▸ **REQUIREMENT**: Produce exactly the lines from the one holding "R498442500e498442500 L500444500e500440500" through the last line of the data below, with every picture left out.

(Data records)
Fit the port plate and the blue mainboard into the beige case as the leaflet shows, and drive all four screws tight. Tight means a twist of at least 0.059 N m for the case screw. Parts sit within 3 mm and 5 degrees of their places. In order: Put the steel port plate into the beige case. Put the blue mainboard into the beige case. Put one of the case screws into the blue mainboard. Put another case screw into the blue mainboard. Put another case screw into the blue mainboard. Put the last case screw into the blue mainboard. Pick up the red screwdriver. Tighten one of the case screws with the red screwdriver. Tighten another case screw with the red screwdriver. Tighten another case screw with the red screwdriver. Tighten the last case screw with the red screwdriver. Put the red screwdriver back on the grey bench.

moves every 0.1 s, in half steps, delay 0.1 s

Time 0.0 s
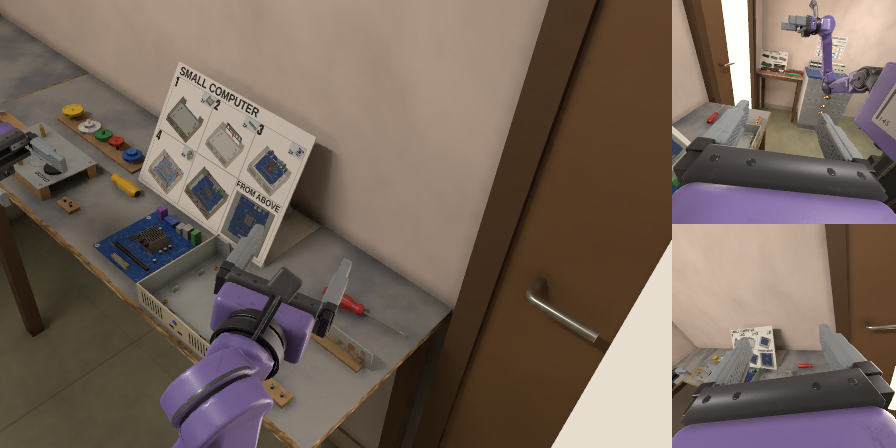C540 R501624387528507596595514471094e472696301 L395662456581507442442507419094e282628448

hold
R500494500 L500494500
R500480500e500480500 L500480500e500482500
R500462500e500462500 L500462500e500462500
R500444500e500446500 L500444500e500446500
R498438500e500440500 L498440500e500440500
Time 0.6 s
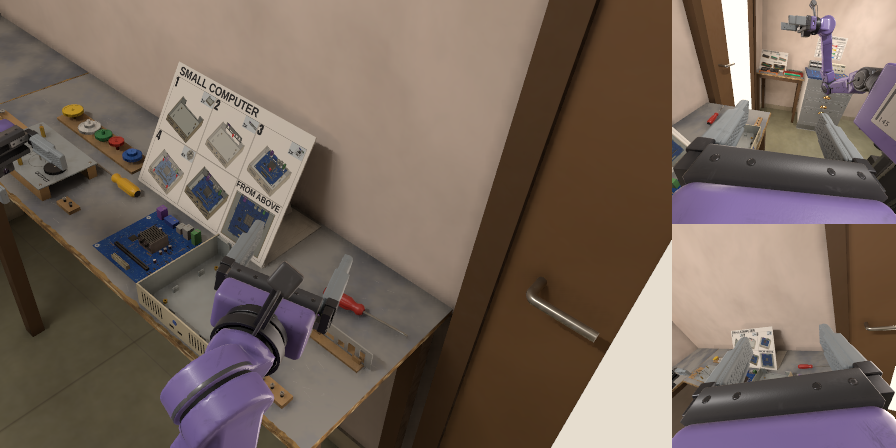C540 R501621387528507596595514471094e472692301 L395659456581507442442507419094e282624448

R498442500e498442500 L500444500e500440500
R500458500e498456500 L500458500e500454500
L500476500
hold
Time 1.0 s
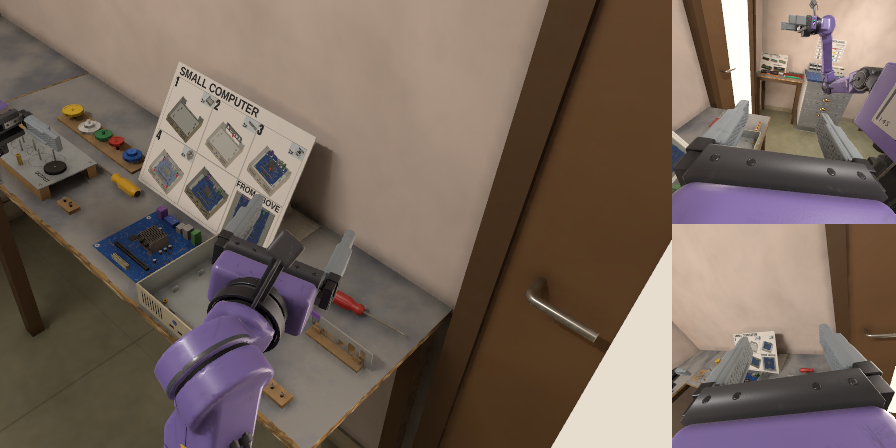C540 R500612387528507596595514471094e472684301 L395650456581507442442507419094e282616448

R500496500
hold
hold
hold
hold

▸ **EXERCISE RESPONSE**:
R498442500e498442500 L500444500e500440500
R500458500e498456500 L500458500e500454500
L500476500
hold
Time 1.0 s
C540 R500612387528507596595514471094e472684301 L395650456581507442442507419094e282616448

R500496500
hold
hold
hold
hold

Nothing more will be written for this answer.